Thursday, November 3, 2016

What I Be

While I was at the 2016 Joint Decisions Empowerment Summit in Philadelphia a few weeks ago, I had the opportunity to participate in Steve Rosenfield's "What I Be" project. The project is a social experiment that encourages participants to put their biggest insecurity out in the open and expose a side of themselves that no one sees. Participants then make a statement: "I am not my _____."

As you may be able to glean from my image, my biggest insecurity is asking for help. But, when Steve asked me to explain why I don't ask for help, I have to admit was sort of at a loss for words. There are so many reasons that it is difficult for me to ask for help - and I found I couldn't possibly explain them all in the 15 minutes we had to take my photo. The simplest explanation we were able to come up with is that I don't want help - and so we settled on: I am not my pride. And there is absolutely some truth to that.

But, in reality, the reason I have trouble asking for help is a lot more complicated than simple pride.

I don't want help.

I hate that I so often need help.

I don't actually realize I need help until it's too late to ask.

It's uncomfortable to ask for help.

I feel guilty for needing help in the first place.

There isn't anyone to ask for help.

It takes more energy than I have to find someone I can ask for help.

I tried asking and nobody listened.  

I recently asked and it feels too soon to ask again.

People expect you to only need help in special circumstances, not all the time.
 
Everyone assumes I look fine so I don't need help. 

I think this list could probably go on and on. Because the reason I find it difficult to ask for help is a lot more than simple pride. It's also guilt. Exhaustion. Anxiety. Frustration. Habit. Self doubt. Fatigue. Resilience. Endurance. Strength. Lack of any other option. The simple reality of living life with an illness that never, ever goes away. Because the truth is that people living with chronic illnesses are some of the most likely to need help - but often the least likely to ask for it.

I don't really like this picture of myself. To my own eyes my face looks exhausted and drawn, but I guess that's sort of the point. I look like someone who could use a little help, and the words on my face make that clear. So I want to share this image to remind myself how important it is to try to ask for help when I need it - and I hope that by sharing I can remind others who are struggling that it's ok to ask for help too. 

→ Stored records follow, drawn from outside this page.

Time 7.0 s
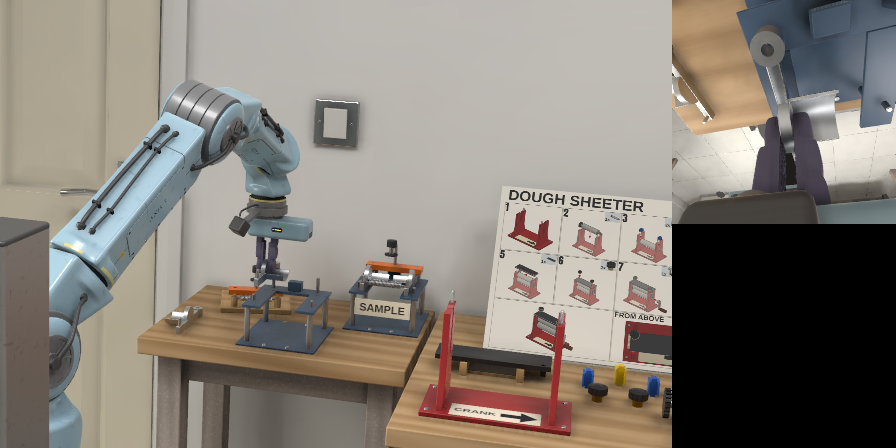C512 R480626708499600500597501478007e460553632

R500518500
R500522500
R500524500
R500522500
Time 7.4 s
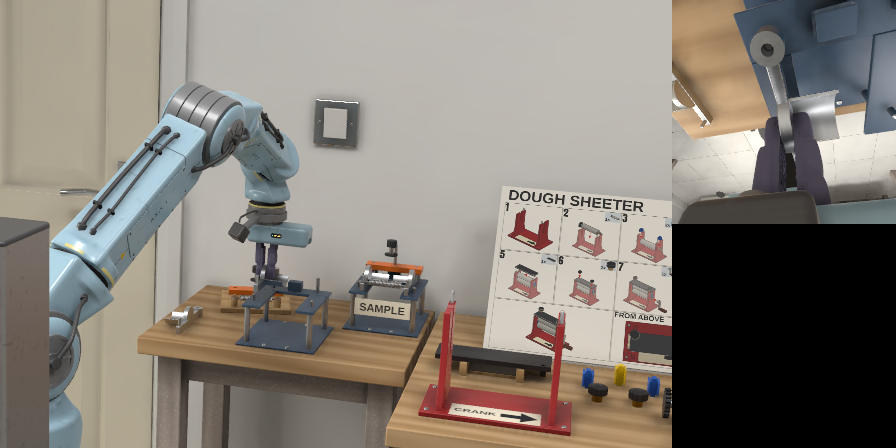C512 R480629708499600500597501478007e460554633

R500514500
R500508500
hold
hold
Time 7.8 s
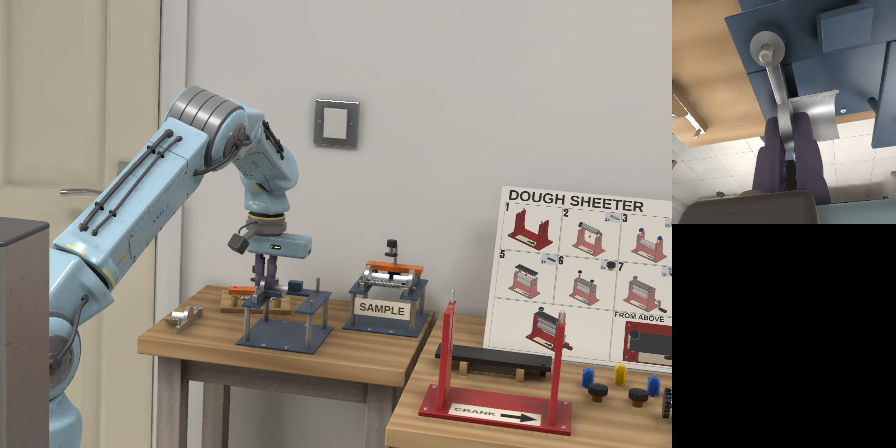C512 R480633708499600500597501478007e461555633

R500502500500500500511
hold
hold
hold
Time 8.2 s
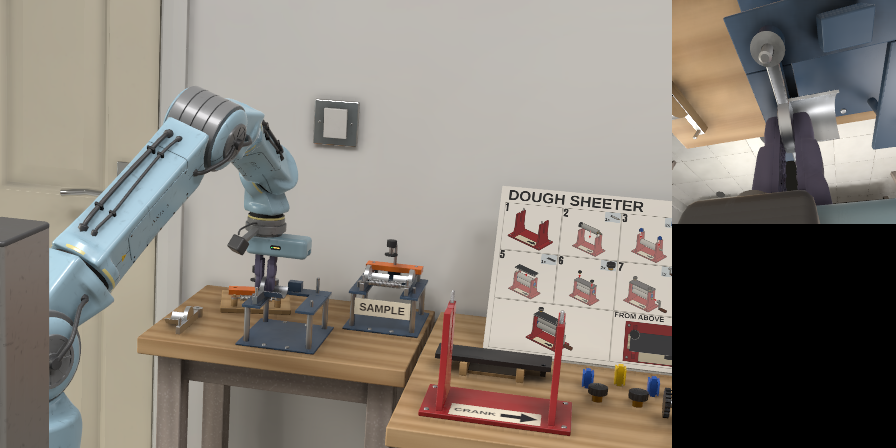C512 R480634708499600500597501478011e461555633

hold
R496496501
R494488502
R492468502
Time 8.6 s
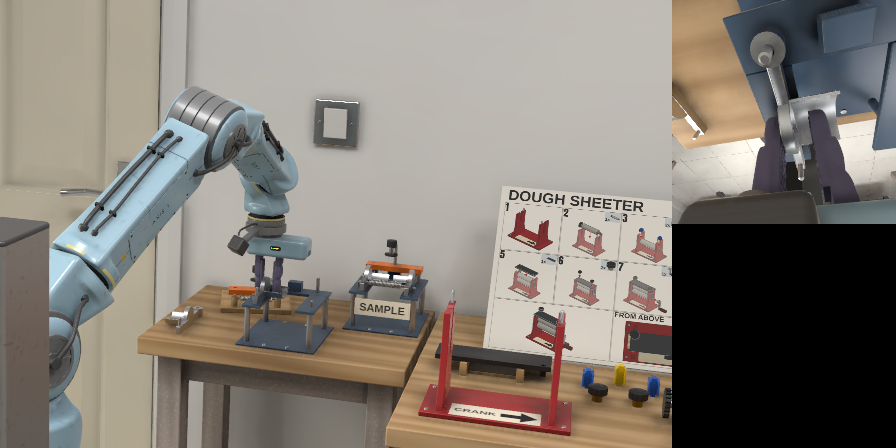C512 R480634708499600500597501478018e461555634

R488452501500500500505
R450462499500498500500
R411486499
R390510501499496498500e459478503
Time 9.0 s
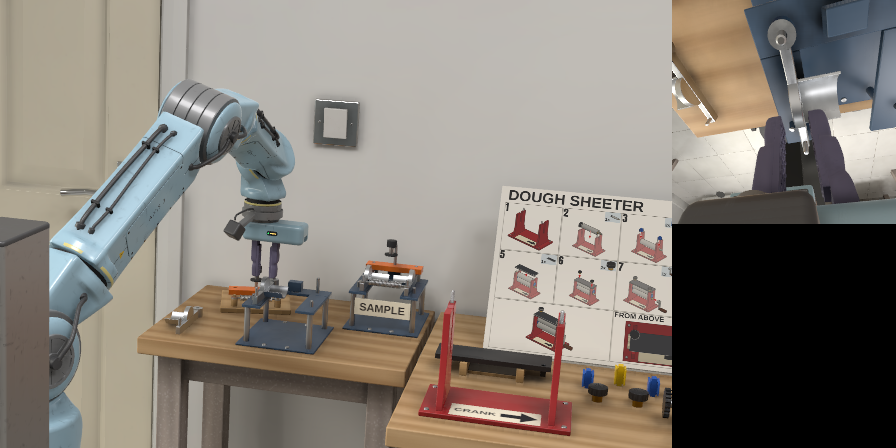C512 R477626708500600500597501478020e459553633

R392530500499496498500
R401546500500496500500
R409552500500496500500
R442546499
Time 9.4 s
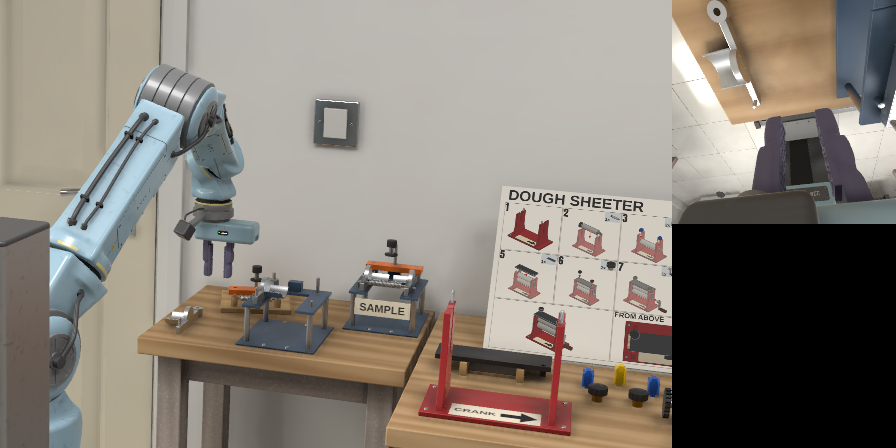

(If you'd like to see the images from the other Joint Decisions participants, you can check them out here.)

2 comments:

Tikhonova Olga said...

Hello Mariah! Your post made me cry. I also have RA, I've had it since I was 13, so for 16 years already. Honestly, I don't remember what it feels like not having RA.
I can very much relate to what you said about asking for help. For me it's also difficult.
For me top 3 reasons I try and do something that I know I shouldn't be doing (eg lifting heavy grocery bags...), are the last 3 on your list. A) When it feels I'm asking too soon, b) that people expect I may need help on special occasions, not every day, and c) that I look healthy => I don't need any help. What you wrote is so true to me. Thank you for your blog, I find it very helpful and informative!
Olga.

Unknown said...

I loved hearing a little more of the story behind the picture. Thanks for sharing.